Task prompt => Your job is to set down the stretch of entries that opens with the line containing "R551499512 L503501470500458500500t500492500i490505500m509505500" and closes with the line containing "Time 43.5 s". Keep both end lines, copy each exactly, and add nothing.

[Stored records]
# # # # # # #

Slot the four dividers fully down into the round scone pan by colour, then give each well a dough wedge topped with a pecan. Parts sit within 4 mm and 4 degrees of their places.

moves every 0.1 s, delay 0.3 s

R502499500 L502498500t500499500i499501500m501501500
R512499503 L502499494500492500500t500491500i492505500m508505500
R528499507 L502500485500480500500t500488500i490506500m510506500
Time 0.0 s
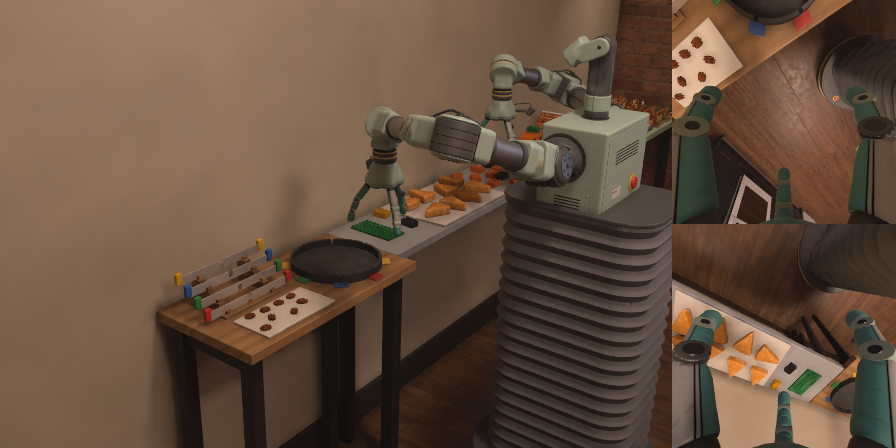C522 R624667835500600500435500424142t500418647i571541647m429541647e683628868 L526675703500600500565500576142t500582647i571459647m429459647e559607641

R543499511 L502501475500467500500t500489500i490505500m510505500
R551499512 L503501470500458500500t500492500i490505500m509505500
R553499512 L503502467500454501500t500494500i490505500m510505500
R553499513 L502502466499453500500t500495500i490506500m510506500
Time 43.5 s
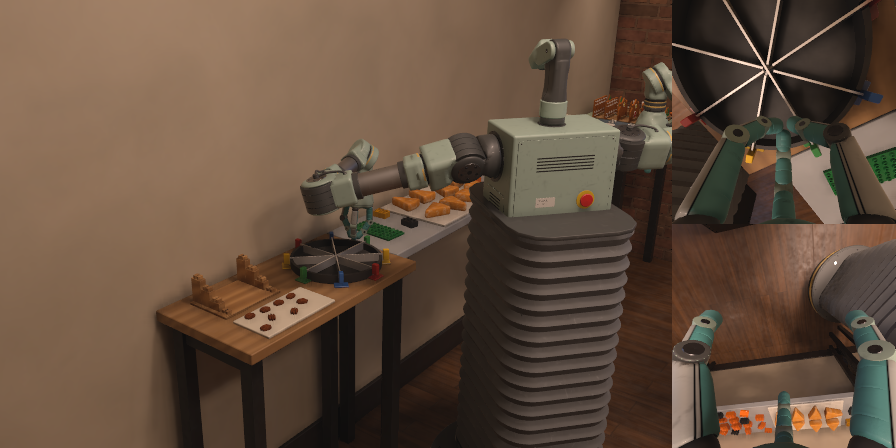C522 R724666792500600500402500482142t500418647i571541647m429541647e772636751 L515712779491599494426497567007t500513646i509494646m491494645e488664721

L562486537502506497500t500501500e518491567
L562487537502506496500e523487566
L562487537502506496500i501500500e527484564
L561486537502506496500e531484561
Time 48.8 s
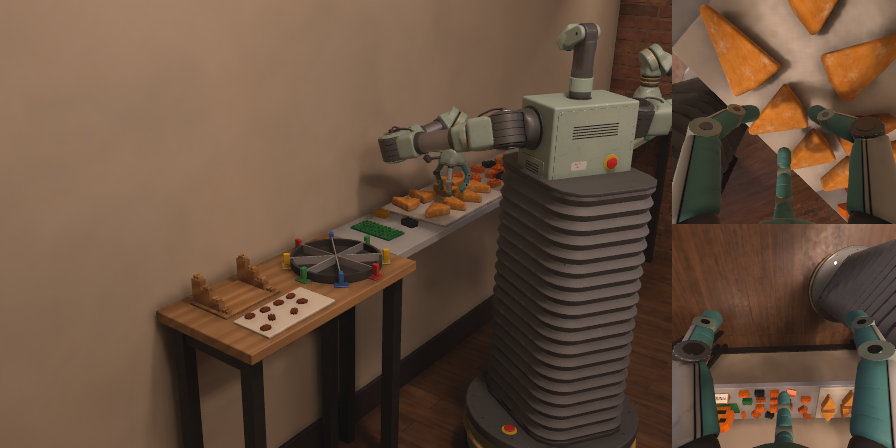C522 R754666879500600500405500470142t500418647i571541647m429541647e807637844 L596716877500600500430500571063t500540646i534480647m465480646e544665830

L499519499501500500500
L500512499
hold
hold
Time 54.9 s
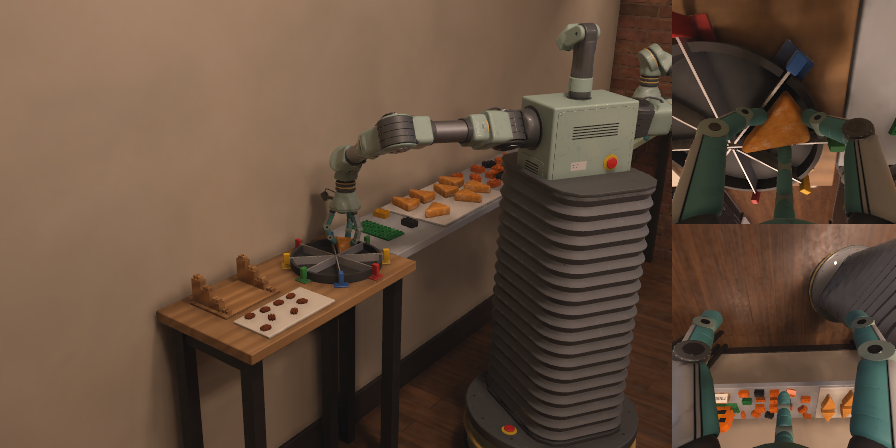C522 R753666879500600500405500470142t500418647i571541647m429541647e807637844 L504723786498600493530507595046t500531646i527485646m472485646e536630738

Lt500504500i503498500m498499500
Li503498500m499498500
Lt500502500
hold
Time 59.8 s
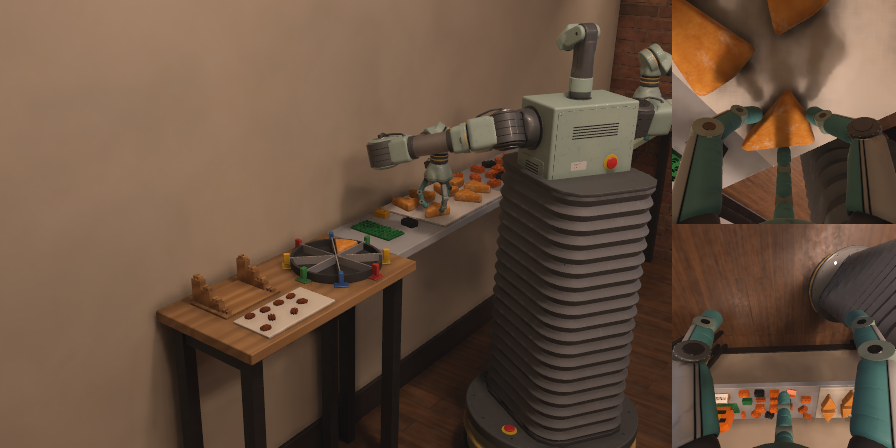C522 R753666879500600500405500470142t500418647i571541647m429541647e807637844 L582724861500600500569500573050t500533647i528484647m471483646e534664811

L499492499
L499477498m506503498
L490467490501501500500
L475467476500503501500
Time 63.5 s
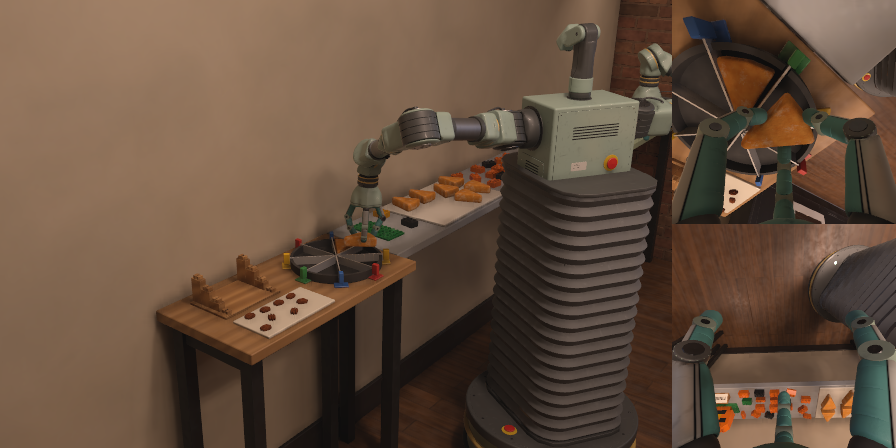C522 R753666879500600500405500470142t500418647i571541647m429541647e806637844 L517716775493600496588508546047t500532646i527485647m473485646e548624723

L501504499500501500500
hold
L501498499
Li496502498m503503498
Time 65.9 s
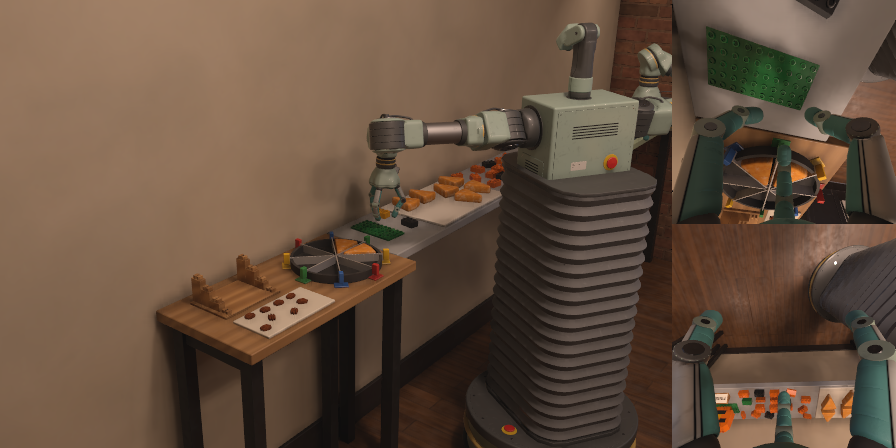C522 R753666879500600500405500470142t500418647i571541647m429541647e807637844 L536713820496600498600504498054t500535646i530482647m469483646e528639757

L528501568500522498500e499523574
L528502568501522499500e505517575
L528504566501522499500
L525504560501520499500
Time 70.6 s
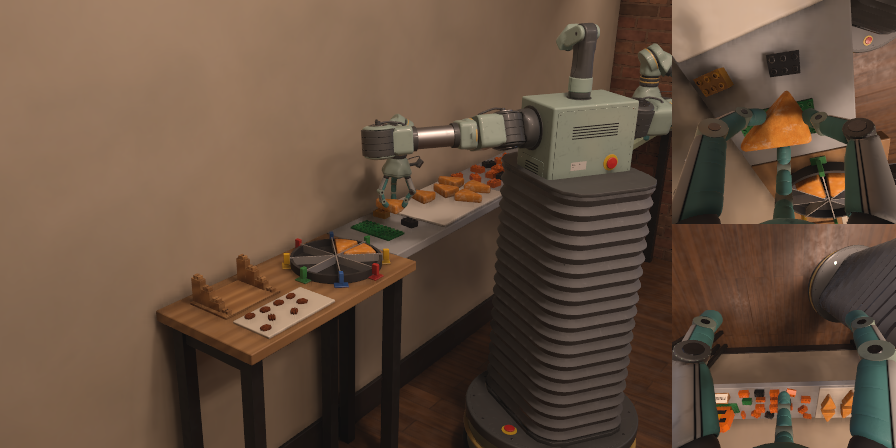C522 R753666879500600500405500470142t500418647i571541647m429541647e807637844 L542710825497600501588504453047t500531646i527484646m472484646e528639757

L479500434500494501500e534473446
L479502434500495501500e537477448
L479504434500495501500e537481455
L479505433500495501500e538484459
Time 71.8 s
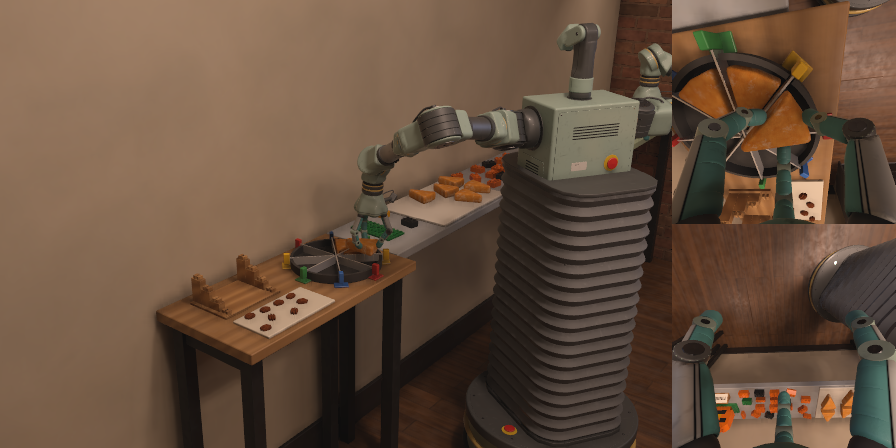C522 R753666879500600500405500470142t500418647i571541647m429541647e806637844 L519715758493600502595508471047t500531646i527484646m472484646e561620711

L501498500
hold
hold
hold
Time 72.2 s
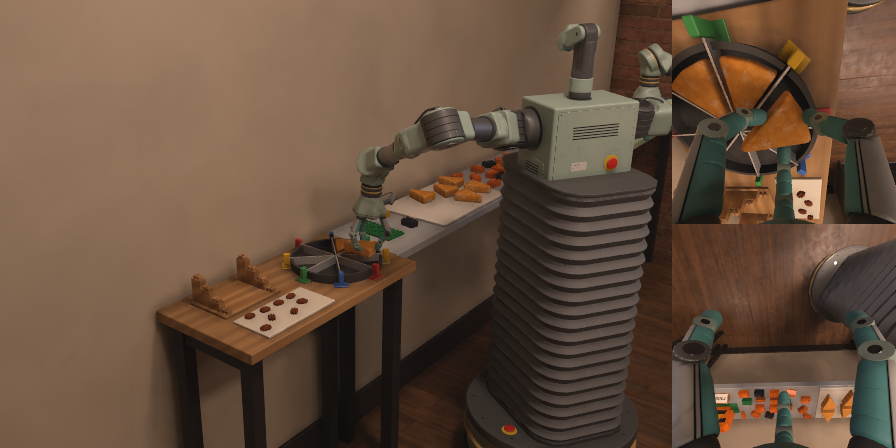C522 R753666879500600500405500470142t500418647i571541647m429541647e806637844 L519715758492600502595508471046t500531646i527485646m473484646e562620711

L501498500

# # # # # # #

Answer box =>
R551499512 L503501470500458500500t500492500i490505500m509505500
R553499512 L503502467500454501500t500494500i490505500m510505500
R553499513 L502502466499453500500t500495500i490506500m510506500
Time 43.5 s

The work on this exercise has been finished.